Personal information
- Born: August 11, 1973 (age 53) Greece
- Coaching career: 2000–present

Career history

Coaching
- 2000–2001: Apollon Patras (assistant)
- 2001–2003: Near East (assistant)
- 2005–2006: Aris Thessaloniki (assistant)
- 2006–2007: Sporting (assistant)
- 2007: AEK Athens (assistant)
- 2007–2011: Panellinios (assistant)
- 2011: Žalgiris Kaunas (assistant)
- 2013: Greece (assistant)
- 2013–2014: UNICS Kazan (assistant)
- 2014–2018: Brose Bamberg (assistant)
- 2018: Brose Bamberg (interim)
- 2018–2019: AEK Athens (assistant)
- 2020: Iraklis Thessaloniki
- 2020–2022: Kolossos Rodou
- 2022–2023: AEK Athens
- 2023–2024: Limoges
- 2024: Hapoel Jerusalem
- 2023–present: Greece (assistant)
- 2024–2026: AS Monaco (assistant)
- 2026–present: Aris (assistant)

= Ilias Kantzouris =

Greek basketball coach (born 1973)

Ilias Kantzouris (Greek: Ηλίας Καντζούρης; born August 11, 1973) is a Greek professional basketball coach. He currently serves as an assistant coach for Aris of the Greek Basketball League and the EuroCup, under head coach Vassilis Spanoulis. He is also an assistant coach for the senior men's Greek national team.

==Coaching career==
===Professional clubs===

Kantzouris began his coaching career in 2000, as an assistant coach, with the Greek club Apollon Patras. He then worked as an assistant coach with the Greek clubs Near East, Aris Thessaloniki, and Sporting Athens. Following that, he worked as an assistant coach with the Greek clubs AEK Athens and Panellinios.

He was an assistant coach with the Lithuanian League club Žalgiris Kaunas in 2011. He was then an assistant coach with the Russian VTB United League club UNICS Kazan, in the 2013–14 season. After that, he worked as an assistant for the German League club Brose Bamberg, from 2014 to 2018.

Kantzouris then became the interim head coach of Brose Bamberg, after head coach Andrea Trinchieri was fired by the team, in February 2018. He worked as Brose's interim head coach until the club hired Luca Banchi as its new permanent head coach.

On January 28, 2020, Kantzouris signed with Greek Basket League club Iraklis Thessaloniki, in his first permanent head coaching role, replacing Ioannis Kastritis.

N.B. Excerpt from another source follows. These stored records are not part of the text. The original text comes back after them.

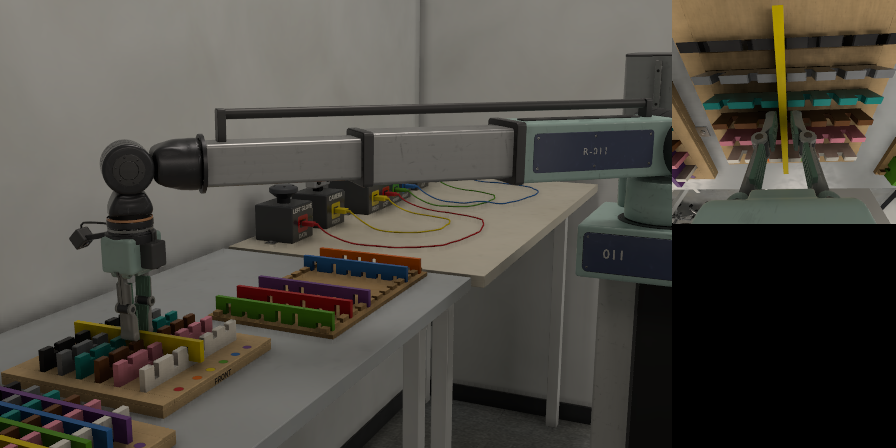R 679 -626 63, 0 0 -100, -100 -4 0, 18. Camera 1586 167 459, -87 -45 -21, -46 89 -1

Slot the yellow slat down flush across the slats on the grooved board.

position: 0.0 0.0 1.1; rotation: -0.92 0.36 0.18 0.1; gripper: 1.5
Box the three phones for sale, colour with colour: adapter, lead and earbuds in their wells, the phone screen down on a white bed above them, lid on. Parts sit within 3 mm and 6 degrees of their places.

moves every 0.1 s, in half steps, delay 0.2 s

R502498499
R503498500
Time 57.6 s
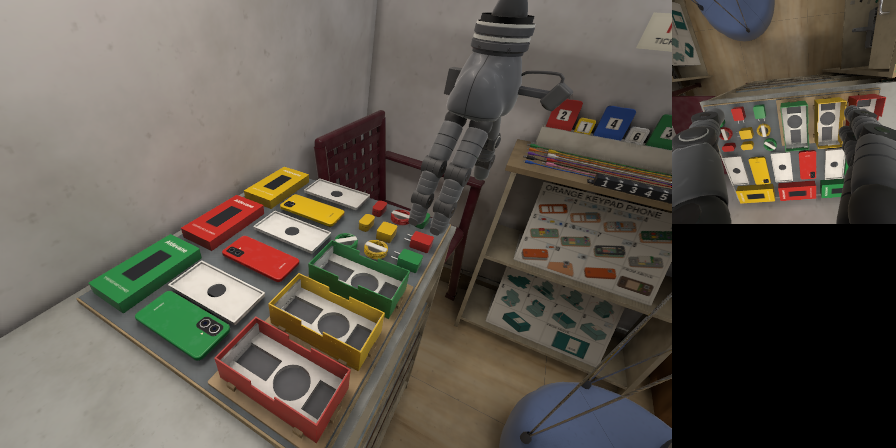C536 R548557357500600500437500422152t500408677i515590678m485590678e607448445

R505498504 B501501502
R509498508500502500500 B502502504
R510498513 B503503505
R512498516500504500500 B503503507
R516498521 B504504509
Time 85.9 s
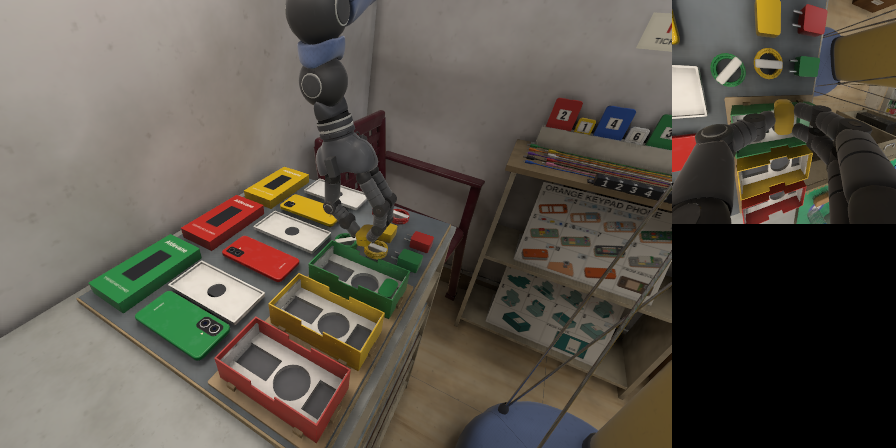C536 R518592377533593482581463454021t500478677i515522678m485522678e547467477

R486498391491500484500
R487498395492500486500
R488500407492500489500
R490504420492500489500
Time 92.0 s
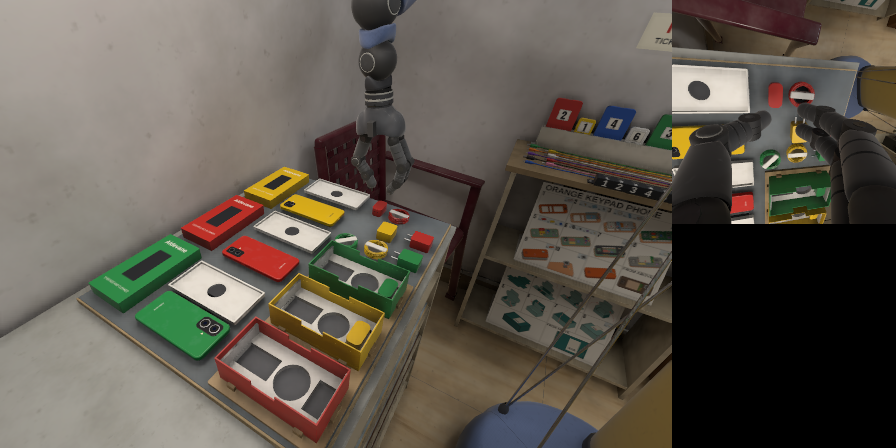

After two seasons as head coach of Kolossos Rodou, Kantzouris was appointed head coach of AEK Athens in July 2022. He parted ways with AEK in May 2023 and subsequently became head coach of French club Limoges CSP.

On January 10, 2024, he signed with Hapoel Jerusalem of the Israeli Basketball Premier League.

Later in 2024, Kantzouris joined the coaching staff of AS Monaco as an assistant to Vassilis Spanoulis. He remained with Monaco until 2026.

On 20 June 2026, Aris announced that Kantzouris had returned to the club as an assistant coach on Spanoulis' staff, alongside Kostas Charalampidis and Kostas Iliadis. It marked his second spell on Aris' coaching staff, having previously served as an assistant during the 2005–06 season.

===Greece national team===

Kantzouris first worked as an assistant coach of the senior men's Greece national basketball team, in 2013, as a member of Andrea Trinchieri's coaching staff.

In November 2023, Kantzouris returned to the Greek national team's coaching staff as an assistant to newly appointed head coach Vassilis Spanoulis, alongside Stefanos Triantafyllos and Diamantis Panagiotopoulos. He was part of Greece's coaching staff at the 2024 Summer Olympics and continues to serve as an assistant coach of the national team.